Le duc fronça le sourcil ; Bussy regarda Remy avec une expression effrayante.

Le pauvre garçon, caché derrière Monsoreau, se contenta de répliquer par un geste qui voulait dire :

— Hélas ! ce n’est point ma faute.

— Au reste, continua le comte, j’ai appris que Remy vous a trouvé un jour mourant comme il m’a trouvé moi-même. C’est un lien d’amitié entre nous ; comptez sur la mienne, monsieur de Bussy : quand Monsoreau aime, il aime bien ; il est vrai que, lorsqu’il hait, c’est comme lorsqu’il aime, c’est de tout son cœur.

Bussy crut remarquer que l’éclair qui avait un instant brillé en prononçant ces paroles dans l’œil fiévreux du comte était à l’adresse de M. le duc d’Anjou.

Le duc ne vit rien.

— Allons donc ! dit-il en descendant de cheval et en offrant la main à Diane. Veuillez, belle Diane, nous faire les honneurs de ce logis, que nous comptions trouver en deuil, et qui continue au contraire à être un séjour de bénédictions et de joie.
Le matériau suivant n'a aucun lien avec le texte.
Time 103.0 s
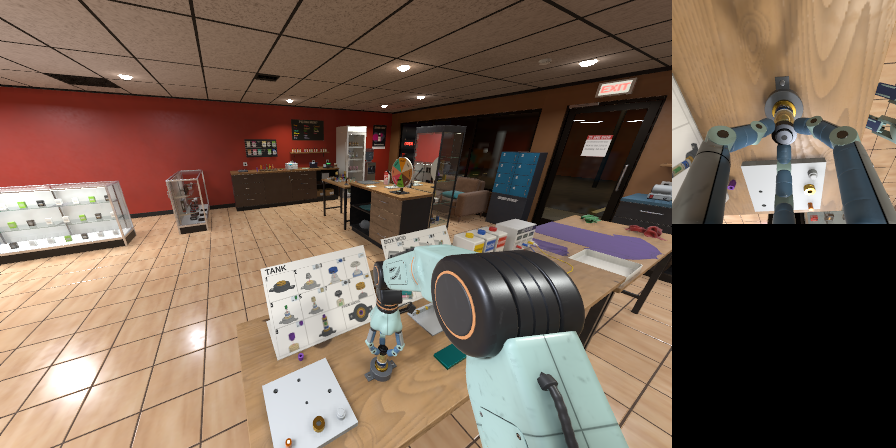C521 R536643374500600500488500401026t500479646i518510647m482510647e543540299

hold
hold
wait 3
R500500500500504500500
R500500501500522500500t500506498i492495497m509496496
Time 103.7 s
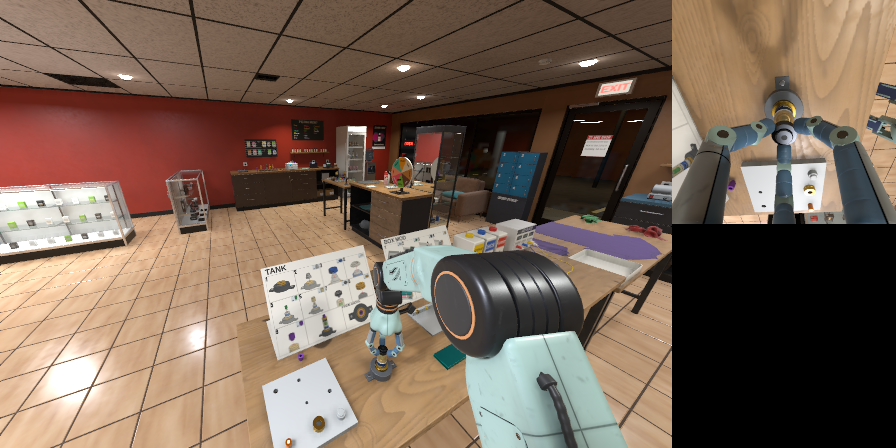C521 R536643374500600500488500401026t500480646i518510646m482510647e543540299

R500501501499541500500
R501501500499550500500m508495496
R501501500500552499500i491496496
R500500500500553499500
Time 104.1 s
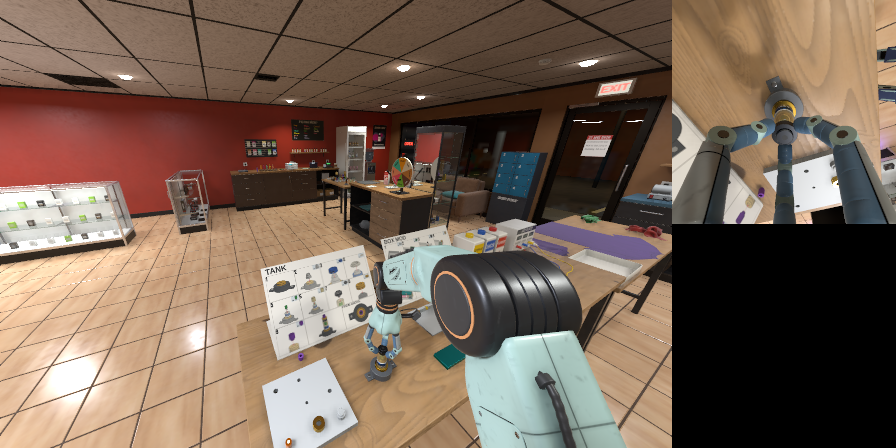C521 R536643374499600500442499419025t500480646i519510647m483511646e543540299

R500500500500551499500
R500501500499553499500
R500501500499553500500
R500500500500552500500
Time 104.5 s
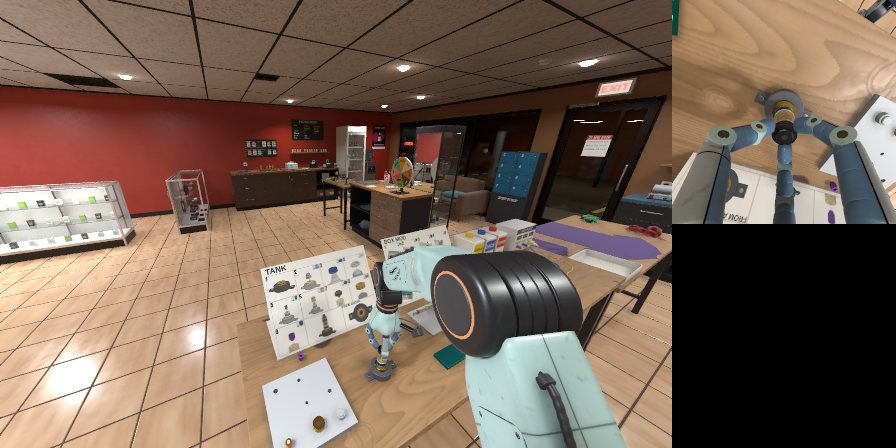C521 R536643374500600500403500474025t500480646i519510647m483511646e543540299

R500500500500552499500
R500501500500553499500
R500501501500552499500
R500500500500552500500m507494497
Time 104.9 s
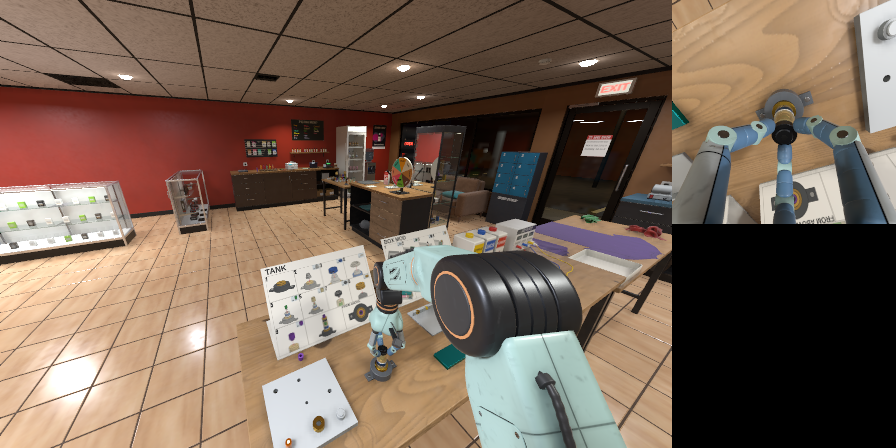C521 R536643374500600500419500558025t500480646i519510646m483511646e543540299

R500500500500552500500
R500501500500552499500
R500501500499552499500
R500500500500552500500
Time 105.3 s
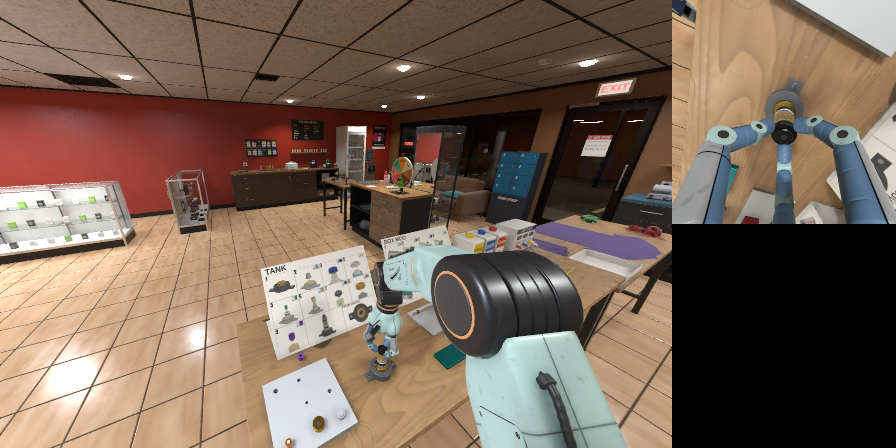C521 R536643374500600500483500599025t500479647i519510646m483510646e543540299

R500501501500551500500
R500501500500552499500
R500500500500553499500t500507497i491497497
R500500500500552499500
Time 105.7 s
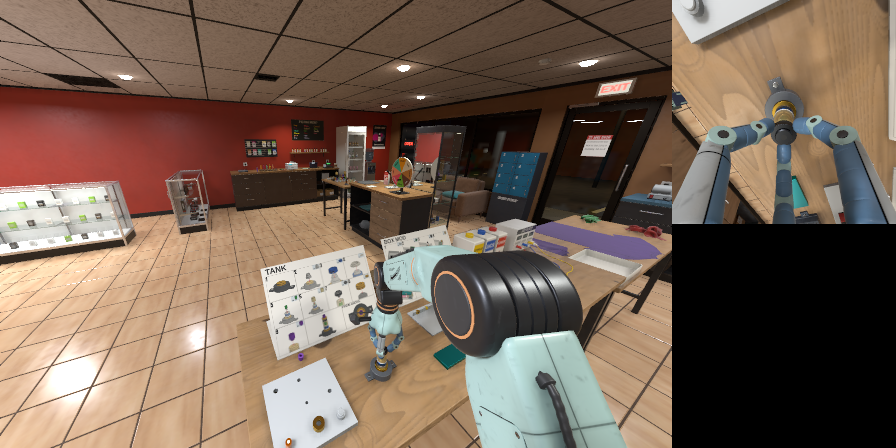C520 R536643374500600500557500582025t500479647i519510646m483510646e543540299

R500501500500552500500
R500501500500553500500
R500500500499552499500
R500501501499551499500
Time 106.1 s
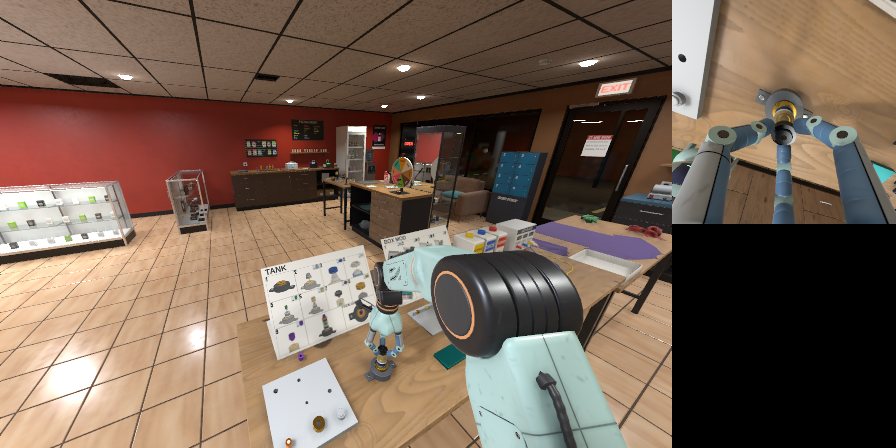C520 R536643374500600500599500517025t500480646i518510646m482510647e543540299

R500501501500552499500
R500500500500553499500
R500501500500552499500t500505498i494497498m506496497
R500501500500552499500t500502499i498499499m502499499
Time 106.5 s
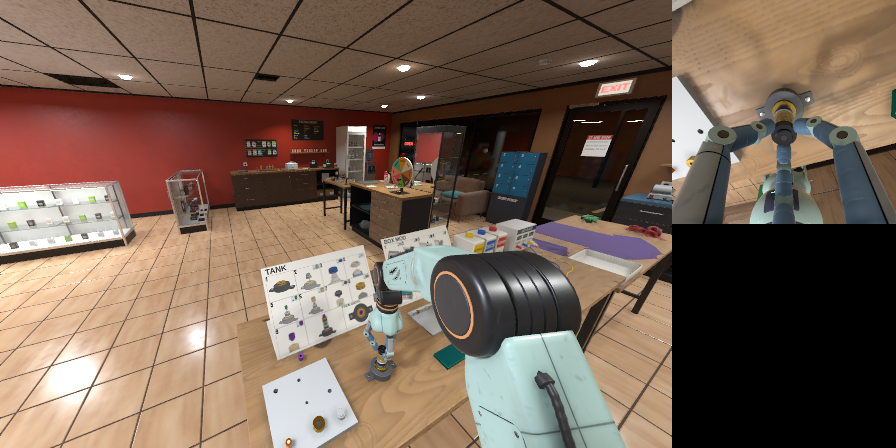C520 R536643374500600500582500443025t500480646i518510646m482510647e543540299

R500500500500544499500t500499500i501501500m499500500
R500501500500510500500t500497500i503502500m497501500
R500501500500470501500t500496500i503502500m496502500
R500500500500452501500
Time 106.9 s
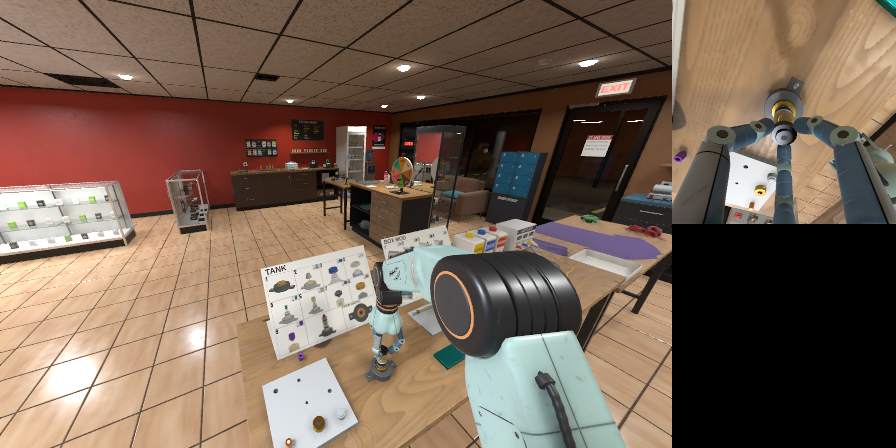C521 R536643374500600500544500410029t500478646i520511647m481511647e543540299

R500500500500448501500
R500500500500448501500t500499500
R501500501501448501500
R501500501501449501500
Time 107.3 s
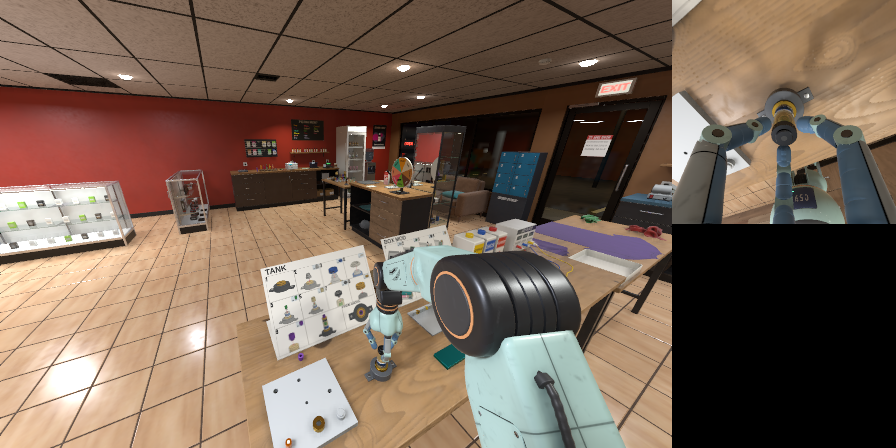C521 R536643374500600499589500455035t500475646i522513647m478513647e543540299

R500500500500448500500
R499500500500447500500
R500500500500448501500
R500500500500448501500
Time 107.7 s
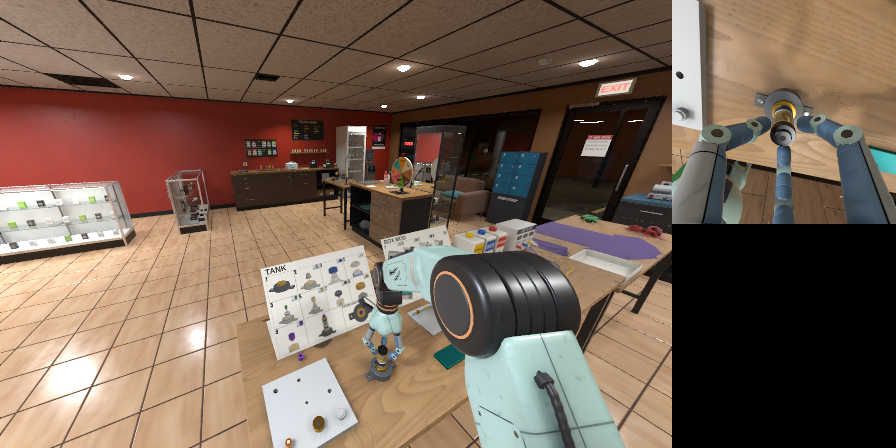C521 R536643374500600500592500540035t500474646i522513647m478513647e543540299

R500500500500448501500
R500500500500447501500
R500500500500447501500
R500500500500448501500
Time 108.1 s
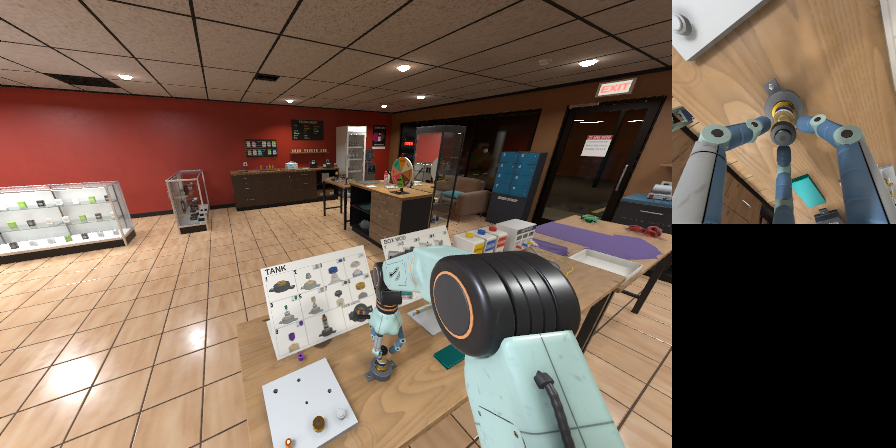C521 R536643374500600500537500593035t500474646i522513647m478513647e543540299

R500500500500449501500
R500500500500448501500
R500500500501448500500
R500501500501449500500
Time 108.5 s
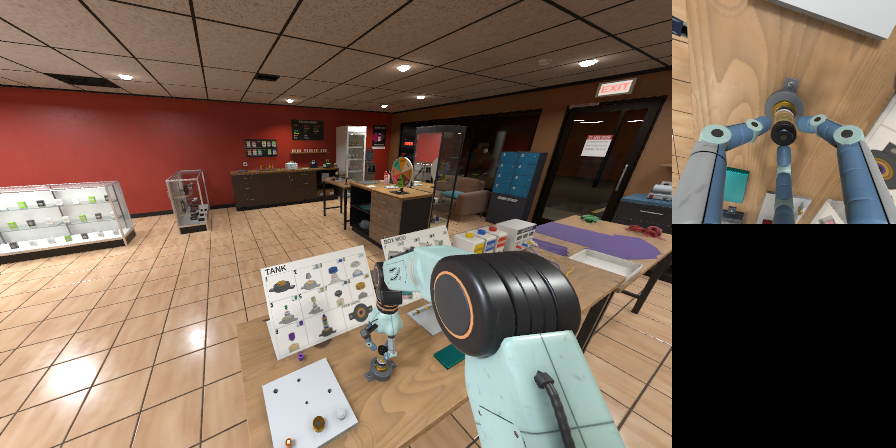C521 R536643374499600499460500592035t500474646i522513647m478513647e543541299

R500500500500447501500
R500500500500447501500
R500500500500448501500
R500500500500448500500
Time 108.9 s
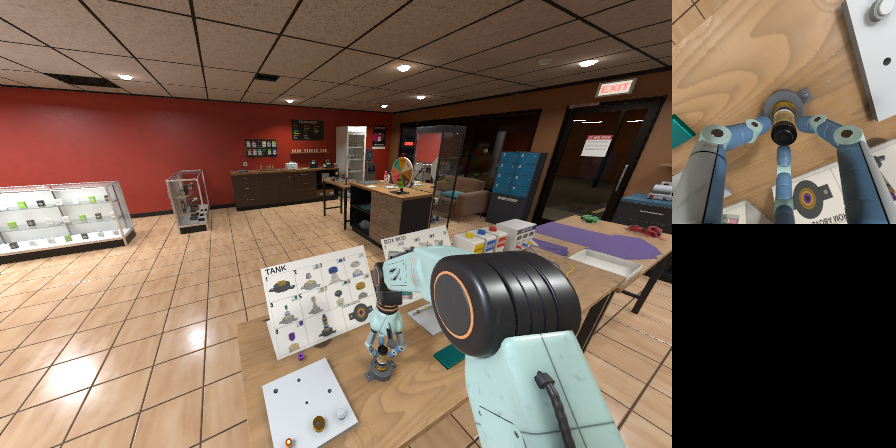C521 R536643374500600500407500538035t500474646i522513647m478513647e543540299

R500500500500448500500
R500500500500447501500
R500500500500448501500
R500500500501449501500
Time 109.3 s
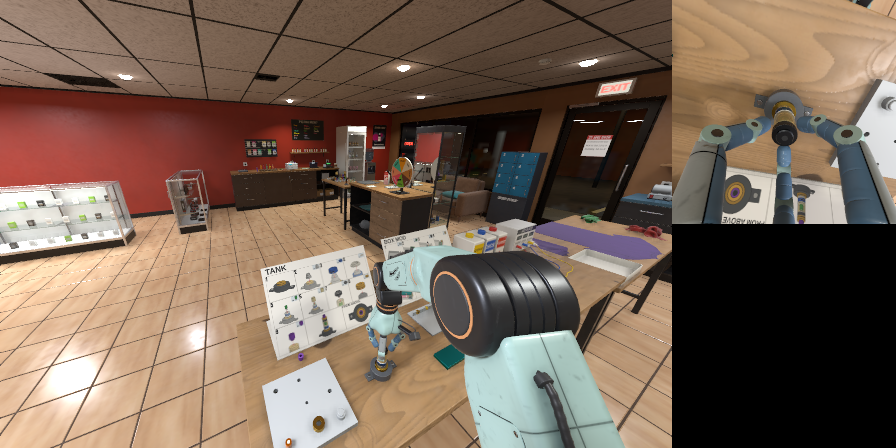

Quant à vous, Monsoreau, reposez-vous ; le repos sied aux blessés.

— Monseigneur, dit le comte, il ne sera pas dit que vous viendrez chez Monsoreau vivant, et que, tant que Monsoreau vivra, un autre fera à Votre Altesse les honneurs de son logis ; mes gens me porteront, et, partout où vous irez, j’irai.

Pour le coup, on eût cru que le duc démêlait la véritable pensée du comte, car il quitta la main de Diane.

Dès lors Monsoreau respira.

— Approchez d’elle, dit tout bas Remy à l’oreille de Bussy.

Bussy s’approcha de Diane, et Monsoreau leur sourit, Bussy prit la main de Diane, et Monsoreau lui sourit encore.

— Voilà bien du changement, monsieur le comte, dit Diane à demi-voix.

— Hélas ! murmura Bussy, que n’est-il plus grand encore !

Il va sans dire que le baron déploya, à l’égard du prince et des gentilshommes qui l’accompagnaient, tout le faste de sa patriarcale hospitalité.